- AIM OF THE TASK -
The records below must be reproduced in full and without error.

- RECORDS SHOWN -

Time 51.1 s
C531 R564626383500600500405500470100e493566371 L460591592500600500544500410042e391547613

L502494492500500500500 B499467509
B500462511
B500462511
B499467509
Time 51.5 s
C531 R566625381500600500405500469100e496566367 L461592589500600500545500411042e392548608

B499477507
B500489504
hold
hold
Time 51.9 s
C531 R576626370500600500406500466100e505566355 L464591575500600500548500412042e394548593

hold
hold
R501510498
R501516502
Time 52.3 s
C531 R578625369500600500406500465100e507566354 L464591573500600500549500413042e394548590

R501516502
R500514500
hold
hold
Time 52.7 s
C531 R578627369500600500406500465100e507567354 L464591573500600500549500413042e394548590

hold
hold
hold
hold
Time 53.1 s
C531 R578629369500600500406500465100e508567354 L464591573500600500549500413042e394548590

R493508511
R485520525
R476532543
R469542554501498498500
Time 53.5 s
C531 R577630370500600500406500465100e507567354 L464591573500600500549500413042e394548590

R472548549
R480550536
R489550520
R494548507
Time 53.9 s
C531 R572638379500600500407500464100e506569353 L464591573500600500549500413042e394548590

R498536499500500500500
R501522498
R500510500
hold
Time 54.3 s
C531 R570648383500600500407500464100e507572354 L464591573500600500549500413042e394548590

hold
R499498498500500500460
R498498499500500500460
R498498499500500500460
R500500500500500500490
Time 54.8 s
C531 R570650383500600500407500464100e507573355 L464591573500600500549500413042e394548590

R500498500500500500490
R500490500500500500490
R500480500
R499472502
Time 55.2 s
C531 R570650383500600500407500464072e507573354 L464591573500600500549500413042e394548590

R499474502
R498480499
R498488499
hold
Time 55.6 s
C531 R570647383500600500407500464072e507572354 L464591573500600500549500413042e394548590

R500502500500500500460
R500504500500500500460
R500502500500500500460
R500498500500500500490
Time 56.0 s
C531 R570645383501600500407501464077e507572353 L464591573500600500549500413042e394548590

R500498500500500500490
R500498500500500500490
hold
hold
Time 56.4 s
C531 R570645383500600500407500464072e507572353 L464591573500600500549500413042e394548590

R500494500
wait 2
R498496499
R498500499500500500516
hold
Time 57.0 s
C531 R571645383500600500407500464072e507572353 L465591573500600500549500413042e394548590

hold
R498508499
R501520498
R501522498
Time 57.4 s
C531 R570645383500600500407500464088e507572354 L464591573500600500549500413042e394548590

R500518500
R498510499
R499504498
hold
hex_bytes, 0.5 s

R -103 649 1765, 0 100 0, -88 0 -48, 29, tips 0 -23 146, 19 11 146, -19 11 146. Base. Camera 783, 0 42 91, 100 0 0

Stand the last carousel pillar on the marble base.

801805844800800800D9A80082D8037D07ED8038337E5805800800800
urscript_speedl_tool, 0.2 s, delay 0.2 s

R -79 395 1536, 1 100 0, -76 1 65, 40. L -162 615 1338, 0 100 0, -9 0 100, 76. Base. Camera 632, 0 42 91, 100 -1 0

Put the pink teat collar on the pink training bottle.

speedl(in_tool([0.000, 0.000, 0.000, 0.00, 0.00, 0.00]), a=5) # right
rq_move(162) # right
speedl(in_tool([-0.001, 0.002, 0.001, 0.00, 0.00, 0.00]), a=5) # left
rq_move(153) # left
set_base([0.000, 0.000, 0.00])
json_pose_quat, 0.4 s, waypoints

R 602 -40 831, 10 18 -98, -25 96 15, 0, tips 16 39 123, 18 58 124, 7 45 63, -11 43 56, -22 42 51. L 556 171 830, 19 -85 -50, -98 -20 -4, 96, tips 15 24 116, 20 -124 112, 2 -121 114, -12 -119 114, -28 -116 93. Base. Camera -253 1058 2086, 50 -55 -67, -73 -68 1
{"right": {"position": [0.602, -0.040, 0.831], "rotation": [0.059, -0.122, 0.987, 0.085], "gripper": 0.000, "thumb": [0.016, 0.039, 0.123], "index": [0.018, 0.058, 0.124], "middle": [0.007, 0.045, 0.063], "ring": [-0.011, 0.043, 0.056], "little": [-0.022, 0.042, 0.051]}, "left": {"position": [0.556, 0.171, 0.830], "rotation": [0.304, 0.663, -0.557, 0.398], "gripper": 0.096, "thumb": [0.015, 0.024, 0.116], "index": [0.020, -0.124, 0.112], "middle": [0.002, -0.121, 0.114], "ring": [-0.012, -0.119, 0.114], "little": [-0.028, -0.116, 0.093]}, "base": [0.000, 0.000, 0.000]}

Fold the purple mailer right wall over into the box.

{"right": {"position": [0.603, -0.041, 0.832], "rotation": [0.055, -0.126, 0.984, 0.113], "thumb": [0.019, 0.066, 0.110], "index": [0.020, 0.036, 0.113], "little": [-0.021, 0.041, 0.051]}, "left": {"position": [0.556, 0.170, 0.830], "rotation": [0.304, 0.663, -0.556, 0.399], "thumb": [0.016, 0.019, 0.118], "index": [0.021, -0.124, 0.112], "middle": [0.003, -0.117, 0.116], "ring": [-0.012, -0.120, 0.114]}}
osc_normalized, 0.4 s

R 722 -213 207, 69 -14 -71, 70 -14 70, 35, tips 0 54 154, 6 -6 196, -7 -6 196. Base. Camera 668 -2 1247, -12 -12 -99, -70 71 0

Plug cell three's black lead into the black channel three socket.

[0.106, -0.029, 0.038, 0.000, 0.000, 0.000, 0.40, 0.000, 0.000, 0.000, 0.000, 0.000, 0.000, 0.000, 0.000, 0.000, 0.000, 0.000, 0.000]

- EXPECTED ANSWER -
Time 51.1 s
C531 R564626383500600500405500470100e493566371 L460591592500600500544500410042e391547613

L502494492500500500500 B499467509
B500462511
B500462511
B499467509
Time 51.5 s
C531 R566625381500600500405500469100e496566367 L461592589500600500545500411042e392548608

B499477507
B500489504
hold
hold
Time 51.9 s
C531 R576626370500600500406500466100e505566355 L464591575500600500548500412042e394548593

hold
hold
R501510498
R501516502
Time 52.3 s
C531 R578625369500600500406500465100e507566354 L464591573500600500549500413042e394548590

R501516502
R500514500
hold
hold
Time 52.7 s
C531 R578627369500600500406500465100e507567354 L464591573500600500549500413042e394548590

hold
hold
hold
hold
Time 53.1 s
C531 R578629369500600500406500465100e508567354 L464591573500600500549500413042e394548590

R493508511
R485520525
R476532543
R469542554501498498500
Time 53.5 s
C531 R577630370500600500406500465100e507567354 L464591573500600500549500413042e394548590

R472548549
R480550536
R489550520
R494548507
Time 53.9 s
C531 R572638379500600500407500464100e506569353 L464591573500600500549500413042e394548590

R498536499500500500500
R501522498
R500510500
hold
Time 54.3 s
C531 R570648383500600500407500464100e507572354 L464591573500600500549500413042e394548590

hold
R499498498500500500460
R498498499500500500460
R498498499500500500460
R500500500500500500490
Time 54.8 s
C531 R570650383500600500407500464100e507573355 L464591573500600500549500413042e394548590

R500498500500500500490
R500490500500500500490
R500480500
R499472502
Time 55.2 s
C531 R570650383500600500407500464072e507573354 L464591573500600500549500413042e394548590

R499474502
R498480499
R498488499
hold
Time 55.6 s
C531 R570647383500600500407500464072e507572354 L464591573500600500549500413042e394548590

R500502500500500500460
R500504500500500500460
R500502500500500500460
R500498500500500500490
Time 56.0 s
C531 R570645383501600500407501464077e507572353 L464591573500600500549500413042e394548590

R500498500500500500490
R500498500500500500490
hold
hold
Time 56.4 s
C531 R570645383500600500407500464072e507572353 L464591573500600500549500413042e394548590

R500494500
wait 2
R498496499
R498500499500500500516
hold
Time 57.0 s
C531 R571645383500600500407500464072e507572353 L465591573500600500549500413042e394548590

hold
R498508499
R501520498
R501522498
Time 57.4 s
C531 R570645383500600500407500464088e507572354 L464591573500600500549500413042e394548590

R500518500
R498510499
R499504498
hold
hex_bytes, 0.5 s

R -103 649 1765, 0 100 0, -88 0 -48, 29, tips 0 -23 146, 19 11 146, -19 11 146. Base. Camera 783, 0 42 91, 100 0 0

Stand the last carousel pillar on the marble base.

801805844800800800D9A80082D8037D07ED8038337E5805800800800
urscript_speedl_tool, 0.2 s, delay 0.2 s

R -79 395 1536, 1 100 0, -76 1 65, 40. L -162 615 1338, 0 100 0, -9 0 100, 76. Base. Camera 632, 0 42 91, 100 -1 0

Put the pink teat collar on the pink training bottle.

speedl(in_tool([0.000, 0.000, 0.000, 0.00, 0.00, 0.00]), a=5) # right
rq_move(162) # right
speedl(in_tool([-0.001, 0.002, 0.001, 0.00, 0.00, 0.00]), a=5) # left
rq_move(153) # left
set_base([0.000, 0.000, 0.00])
json_pose_quat, 0.4 s, waypoints

R 602 -40 831, 10 18 -98, -25 96 15, 0, tips 16 39 123, 18 58 124, 7 45 63, -11 43 56, -22 42 51. L 556 171 830, 19 -85 -50, -98 -20 -4, 96, tips 15 24 116, 20 -124 112, 2 -121 114, -12 -119 114, -28 -116 93. Base. Camera -253 1058 2086, 50 -55 -67, -73 -68 1
{"right": {"position": [0.602, -0.040, 0.831], "rotation": [0.059, -0.122, 0.987, 0.085], "gripper": 0.000, "thumb": [0.016, 0.039, 0.123], "index": [0.018, 0.058, 0.124], "middle": [0.007, 0.045, 0.063], "ring": [-0.011, 0.043, 0.056], "little": [-0.022, 0.042, 0.051]}, "left": {"position": [0.556, 0.171, 0.830], "rotation": [0.304, 0.663, -0.557, 0.398], "gripper": 0.096, "thumb": [0.015, 0.024, 0.116], "index": [0.020, -0.124, 0.112], "middle": [0.002, -0.121, 0.114], "ring": [-0.012, -0.119, 0.114], "little": [-0.028, -0.116, 0.093]}, "base": [0.000, 0.000, 0.000]}

Fold the purple mailer right wall over into the box.

{"right": {"position": [0.603, -0.041, 0.832], "rotation": [0.055, -0.126, 0.984, 0.113], "thumb": [0.019, 0.066, 0.110], "index": [0.020, 0.036, 0.113], "little": [-0.021, 0.041, 0.051]}, "left": {"position": [0.556, 0.170, 0.830], "rotation": [0.304, 0.663, -0.556, 0.399], "thumb": [0.016, 0.019, 0.118], "index": [0.021, -0.124, 0.112], "middle": [0.003, -0.117, 0.116], "ring": [-0.012, -0.120, 0.114]}}
osc_normalized, 0.4 s

R 722 -213 207, 69 -14 -71, 70 -14 70, 35, tips 0 54 154, 6 -6 196, -7 -6 196. Base. Camera 668 -2 1247, -12 -12 -99, -70 71 0

Plug cell three's black lead into the black channel three socket.

[0.106, -0.029, 0.038, 0.000, 0.000, 0.000, 0.40, 0.000, 0.000, 0.000, 0.000, 0.000, 0.000, 0.000, 0.000, 0.000, 0.000, 0.000, 0.000]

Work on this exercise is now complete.